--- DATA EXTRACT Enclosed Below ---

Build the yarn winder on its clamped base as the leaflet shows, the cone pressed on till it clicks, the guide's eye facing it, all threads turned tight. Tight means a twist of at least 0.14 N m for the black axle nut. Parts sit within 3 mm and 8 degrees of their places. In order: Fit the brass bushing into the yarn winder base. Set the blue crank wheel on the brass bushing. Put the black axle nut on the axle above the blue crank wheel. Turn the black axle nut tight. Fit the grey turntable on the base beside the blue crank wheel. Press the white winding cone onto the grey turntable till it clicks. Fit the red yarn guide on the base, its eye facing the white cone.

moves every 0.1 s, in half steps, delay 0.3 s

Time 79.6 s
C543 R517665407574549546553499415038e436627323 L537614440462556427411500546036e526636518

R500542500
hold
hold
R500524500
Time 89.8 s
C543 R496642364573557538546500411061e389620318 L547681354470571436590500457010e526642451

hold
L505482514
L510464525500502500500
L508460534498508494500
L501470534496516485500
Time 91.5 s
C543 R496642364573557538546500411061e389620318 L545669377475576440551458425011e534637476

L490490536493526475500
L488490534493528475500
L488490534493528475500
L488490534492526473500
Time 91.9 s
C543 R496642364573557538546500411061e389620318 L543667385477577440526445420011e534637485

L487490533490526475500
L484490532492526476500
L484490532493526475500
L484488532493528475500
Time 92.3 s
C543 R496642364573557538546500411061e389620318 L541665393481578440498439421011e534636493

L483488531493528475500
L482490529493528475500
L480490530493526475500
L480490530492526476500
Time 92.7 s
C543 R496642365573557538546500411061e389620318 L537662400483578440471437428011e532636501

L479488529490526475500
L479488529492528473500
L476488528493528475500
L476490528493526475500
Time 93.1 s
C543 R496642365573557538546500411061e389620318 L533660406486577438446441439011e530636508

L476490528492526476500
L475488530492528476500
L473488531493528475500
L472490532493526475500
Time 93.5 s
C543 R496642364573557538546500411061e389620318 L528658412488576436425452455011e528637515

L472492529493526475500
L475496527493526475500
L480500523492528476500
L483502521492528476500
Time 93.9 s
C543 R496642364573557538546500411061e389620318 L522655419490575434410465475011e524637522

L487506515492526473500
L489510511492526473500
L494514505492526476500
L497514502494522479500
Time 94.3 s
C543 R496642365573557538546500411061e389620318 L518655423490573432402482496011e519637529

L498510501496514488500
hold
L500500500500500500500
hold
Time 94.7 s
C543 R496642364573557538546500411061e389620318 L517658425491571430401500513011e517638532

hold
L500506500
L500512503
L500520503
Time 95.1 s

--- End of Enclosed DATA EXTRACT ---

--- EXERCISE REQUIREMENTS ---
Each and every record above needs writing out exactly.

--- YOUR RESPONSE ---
Build the yarn winder on its clamped base as the leaflet shows, the cone pressed on till it clicks, the guide's eye facing it, all threads turned tight. Tight means a twist of at least 0.14 N m for the black axle nut. Parts sit within 3 mm and 8 degrees of their places. In order: Fit the brass bushing into the yarn winder base. Set the blue crank wheel on the brass bushing. Put the black axle nut on the axle above the blue crank wheel. Turn the black axle nut tight. Fit the grey turntable on the base beside the blue crank wheel. Press the white winding cone onto the grey turntable till it clicks. Fit the red yarn guide on the base, its eye facing the white cone.

moves every 0.1 s, in half steps, delay 0.3 s

Time 79.6 s
C543 R517665407574549546553499415038e436627323 L537614440462556427411500546036e526636518

R500542500
hold
hold
R500524500
Time 89.8 s
C543 R496642364573557538546500411061e389620318 L547681354470571436590500457010e526642451

hold
L505482514
L510464525500502500500
L508460534498508494500
L501470534496516485500
Time 91.5 s
C543 R496642364573557538546500411061e389620318 L545669377475576440551458425011e534637476

L490490536493526475500
L488490534493528475500
L488490534493528475500
L488490534492526473500
Time 91.9 s
C543 R496642364573557538546500411061e389620318 L543667385477577440526445420011e534637485

L487490533490526475500
L484490532492526476500
L484490532493526475500
L484488532493528475500
Time 92.3 s
C543 R496642364573557538546500411061e389620318 L541665393481578440498439421011e534636493

L483488531493528475500
L482490529493528475500
L480490530493526475500
L480490530492526476500
Time 92.7 s
C543 R496642365573557538546500411061e389620318 L537662400483578440471437428011e532636501

L479488529490526475500
L479488529492528473500
L476488528493528475500
L476490528493526475500
Time 93.1 s
C543 R496642365573557538546500411061e389620318 L533660406486577438446441439011e530636508

L476490528492526476500
L475488530492528476500
L473488531493528475500
L472490532493526475500
Time 93.5 s
C543 R496642364573557538546500411061e389620318 L528658412488576436425452455011e528637515

L472492529493526475500
L475496527493526475500
L480500523492528476500
L483502521492528476500
Time 93.9 s
C543 R496642364573557538546500411061e389620318 L522655419490575434410465475011e524637522

L487506515492526473500
L489510511492526473500
L494514505492526476500
L497514502494522479500
Time 94.3 s
C543 R496642365573557538546500411061e389620318 L518655423490573432402482496011e519637529

L498510501496514488500
hold
L500500500500500500500
hold
Time 94.7 s
C543 R496642364573557538546500411061e389620318 L517658425491571430401500513011e517638532

hold
L500506500
L500512503
L500520503
Time 95.1 s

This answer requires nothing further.